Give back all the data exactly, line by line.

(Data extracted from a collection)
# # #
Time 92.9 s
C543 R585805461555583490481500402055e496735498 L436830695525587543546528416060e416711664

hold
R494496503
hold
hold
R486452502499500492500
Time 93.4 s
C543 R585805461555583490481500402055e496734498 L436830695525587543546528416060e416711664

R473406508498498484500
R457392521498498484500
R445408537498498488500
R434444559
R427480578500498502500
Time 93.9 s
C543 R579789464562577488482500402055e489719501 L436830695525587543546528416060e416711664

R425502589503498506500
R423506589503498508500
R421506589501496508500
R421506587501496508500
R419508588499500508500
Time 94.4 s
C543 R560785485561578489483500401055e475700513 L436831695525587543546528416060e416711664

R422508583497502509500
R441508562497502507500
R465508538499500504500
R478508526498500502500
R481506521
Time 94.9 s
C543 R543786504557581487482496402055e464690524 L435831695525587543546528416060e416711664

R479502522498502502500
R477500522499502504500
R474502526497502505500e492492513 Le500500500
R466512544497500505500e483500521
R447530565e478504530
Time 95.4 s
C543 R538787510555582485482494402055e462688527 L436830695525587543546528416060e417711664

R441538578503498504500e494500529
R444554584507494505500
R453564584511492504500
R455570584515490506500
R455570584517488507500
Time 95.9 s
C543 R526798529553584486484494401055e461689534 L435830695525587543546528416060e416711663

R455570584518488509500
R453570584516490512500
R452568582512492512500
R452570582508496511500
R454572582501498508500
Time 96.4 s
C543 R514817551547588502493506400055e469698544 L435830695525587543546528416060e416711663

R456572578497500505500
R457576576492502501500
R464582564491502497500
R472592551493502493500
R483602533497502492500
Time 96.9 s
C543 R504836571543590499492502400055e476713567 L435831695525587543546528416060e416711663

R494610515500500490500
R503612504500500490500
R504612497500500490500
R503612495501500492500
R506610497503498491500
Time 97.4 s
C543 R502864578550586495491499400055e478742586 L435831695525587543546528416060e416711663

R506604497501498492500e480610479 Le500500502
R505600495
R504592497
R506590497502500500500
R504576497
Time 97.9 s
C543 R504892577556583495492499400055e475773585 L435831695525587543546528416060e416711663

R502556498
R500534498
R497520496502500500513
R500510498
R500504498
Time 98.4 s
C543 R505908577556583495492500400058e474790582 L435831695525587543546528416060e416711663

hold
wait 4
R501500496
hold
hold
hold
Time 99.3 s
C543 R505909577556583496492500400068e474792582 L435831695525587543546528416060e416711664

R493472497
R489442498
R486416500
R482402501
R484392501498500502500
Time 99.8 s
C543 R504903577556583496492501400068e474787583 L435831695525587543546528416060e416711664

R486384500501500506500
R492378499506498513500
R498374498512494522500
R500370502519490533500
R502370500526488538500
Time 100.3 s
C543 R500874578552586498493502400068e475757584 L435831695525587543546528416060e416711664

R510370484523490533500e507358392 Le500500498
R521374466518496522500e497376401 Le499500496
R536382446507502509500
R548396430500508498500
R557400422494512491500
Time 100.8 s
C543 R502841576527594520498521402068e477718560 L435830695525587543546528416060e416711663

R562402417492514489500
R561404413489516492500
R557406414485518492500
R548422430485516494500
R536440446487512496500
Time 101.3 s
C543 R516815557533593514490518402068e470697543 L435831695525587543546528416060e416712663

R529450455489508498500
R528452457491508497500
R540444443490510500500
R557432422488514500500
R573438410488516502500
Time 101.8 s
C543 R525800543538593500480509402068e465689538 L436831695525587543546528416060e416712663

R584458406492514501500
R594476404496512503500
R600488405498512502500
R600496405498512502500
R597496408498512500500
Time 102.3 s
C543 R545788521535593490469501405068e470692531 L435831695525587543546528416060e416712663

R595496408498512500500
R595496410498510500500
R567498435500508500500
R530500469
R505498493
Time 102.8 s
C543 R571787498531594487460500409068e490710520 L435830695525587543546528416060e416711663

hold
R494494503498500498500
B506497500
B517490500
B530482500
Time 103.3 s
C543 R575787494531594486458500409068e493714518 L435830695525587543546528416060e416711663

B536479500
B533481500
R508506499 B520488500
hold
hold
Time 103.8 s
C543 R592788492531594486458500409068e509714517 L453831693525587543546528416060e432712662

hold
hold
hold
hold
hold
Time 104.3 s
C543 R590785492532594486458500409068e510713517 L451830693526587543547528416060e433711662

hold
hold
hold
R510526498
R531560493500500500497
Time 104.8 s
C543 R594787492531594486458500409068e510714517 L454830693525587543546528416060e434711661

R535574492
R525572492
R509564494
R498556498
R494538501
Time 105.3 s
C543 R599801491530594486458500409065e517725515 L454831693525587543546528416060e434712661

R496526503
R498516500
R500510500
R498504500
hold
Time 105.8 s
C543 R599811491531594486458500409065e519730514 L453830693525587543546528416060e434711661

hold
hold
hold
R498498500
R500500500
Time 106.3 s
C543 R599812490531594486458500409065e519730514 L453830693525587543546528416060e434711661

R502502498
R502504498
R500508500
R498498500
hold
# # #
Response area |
Time 92.9 s
C543 R585805461555583490481500402055e496735498 L436830695525587543546528416060e416711664

hold
R494496503
hold
hold
R486452502499500492500
Time 93.4 s
C543 R585805461555583490481500402055e496734498 L436830695525587543546528416060e416711664

R473406508498498484500
R457392521498498484500
R445408537498498488500
R434444559
R427480578500498502500
Time 93.9 s
C543 R579789464562577488482500402055e489719501 L436830695525587543546528416060e416711664

R425502589503498506500
R423506589503498508500
R421506589501496508500
R421506587501496508500
R419508588499500508500
Time 94.4 s
C543 R560785485561578489483500401055e475700513 L436831695525587543546528416060e416711664

R422508583497502509500
R441508562497502507500
R465508538499500504500
R478508526498500502500
R481506521
Time 94.9 s
C543 R543786504557581487482496402055e464690524 L435831695525587543546528416060e416711664

R479502522498502502500
R477500522499502504500
R474502526497502505500e492492513 Le500500500
R466512544497500505500e483500521
R447530565e478504530
Time 95.4 s
C543 R538787510555582485482494402055e462688527 L436830695525587543546528416060e417711664

R441538578503498504500e494500529
R444554584507494505500
R453564584511492504500
R455570584515490506500
R455570584517488507500
Time 95.9 s
C543 R526798529553584486484494401055e461689534 L435830695525587543546528416060e416711663

R455570584518488509500
R453570584516490512500
R452568582512492512500
R452570582508496511500
R454572582501498508500
Time 96.4 s
C543 R514817551547588502493506400055e469698544 L435830695525587543546528416060e416711663

R456572578497500505500
R457576576492502501500
R464582564491502497500
R472592551493502493500
R483602533497502492500
Time 96.9 s
C543 R504836571543590499492502400055e476713567 L435831695525587543546528416060e416711663

R494610515500500490500
R503612504500500490500
R504612497500500490500
R503612495501500492500
R506610497503498491500
Time 97.4 s
C543 R502864578550586495491499400055e478742586 L435831695525587543546528416060e416711663

R506604497501498492500e480610479 Le500500502
R505600495
R504592497
R506590497502500500500
R504576497
Time 97.9 s
C543 R504892577556583495492499400055e475773585 L435831695525587543546528416060e416711663

R502556498
R500534498
R497520496502500500513
R500510498
R500504498
Time 98.4 s
C543 R505908577556583495492500400058e474790582 L435831695525587543546528416060e416711663

hold
wait 4
R501500496
hold
hold
hold
Time 99.3 s
C543 R505909577556583496492500400068e474792582 L435831695525587543546528416060e416711664

R493472497
R489442498
R486416500
R482402501
R484392501498500502500
Time 99.8 s
C543 R504903577556583496492501400068e474787583 L435831695525587543546528416060e416711664

R486384500501500506500
R492378499506498513500
R498374498512494522500
R500370502519490533500
R502370500526488538500
Time 100.3 s
C543 R500874578552586498493502400068e475757584 L435831695525587543546528416060e416711664

R510370484523490533500e507358392 Le500500498
R521374466518496522500e497376401 Le499500496
R536382446507502509500
R548396430500508498500
R557400422494512491500
Time 100.8 s
C543 R502841576527594520498521402068e477718560 L435830695525587543546528416060e416711663

R562402417492514489500
R561404413489516492500
R557406414485518492500
R548422430485516494500
R536440446487512496500
Time 101.3 s
C543 R516815557533593514490518402068e470697543 L435831695525587543546528416060e416712663

R529450455489508498500
R528452457491508497500
R540444443490510500500
R557432422488514500500
R573438410488516502500
Time 101.8 s
C543 R525800543538593500480509402068e465689538 L436831695525587543546528416060e416712663

R584458406492514501500
R594476404496512503500
R600488405498512502500
R600496405498512502500
R597496408498512500500
Time 102.3 s
C543 R545788521535593490469501405068e470692531 L435831695525587543546528416060e416712663

R595496408498512500500
R595496410498510500500
R567498435500508500500
R530500469
R505498493
Time 102.8 s
C543 R571787498531594487460500409068e490710520 L435830695525587543546528416060e416711663

hold
R494494503498500498500
B506497500
B517490500
B530482500
Time 103.3 s
C543 R575787494531594486458500409068e493714518 L435830695525587543546528416060e416711663

B536479500
B533481500
R508506499 B520488500
hold
hold
Time 103.8 s
C543 R592788492531594486458500409068e509714517 L453831693525587543546528416060e432712662

hold
hold
hold
hold
hold
Time 104.3 s
C543 R590785492532594486458500409068e510713517 L451830693526587543547528416060e433711662

hold
hold
hold
R510526498
R531560493500500500497
Time 104.8 s
C543 R594787492531594486458500409068e510714517 L454830693525587543546528416060e434711661

R535574492
R525572492
R509564494
R498556498
R494538501
Time 105.3 s
C543 R599801491530594486458500409065e517725515 L454831693525587543546528416060e434712661

R496526503
R498516500
R500510500
R498504500
hold
Time 105.8 s
C543 R599811491531594486458500409065e519730514 L453830693525587543546528416060e434711661

hold
hold
hold
R498498500
R500500500
Time 106.3 s
C543 R599812490531594486458500409065e519730514 L453830693525587543546528416060e434711661

R502502498
R502504498
R500508500
R498498500
hold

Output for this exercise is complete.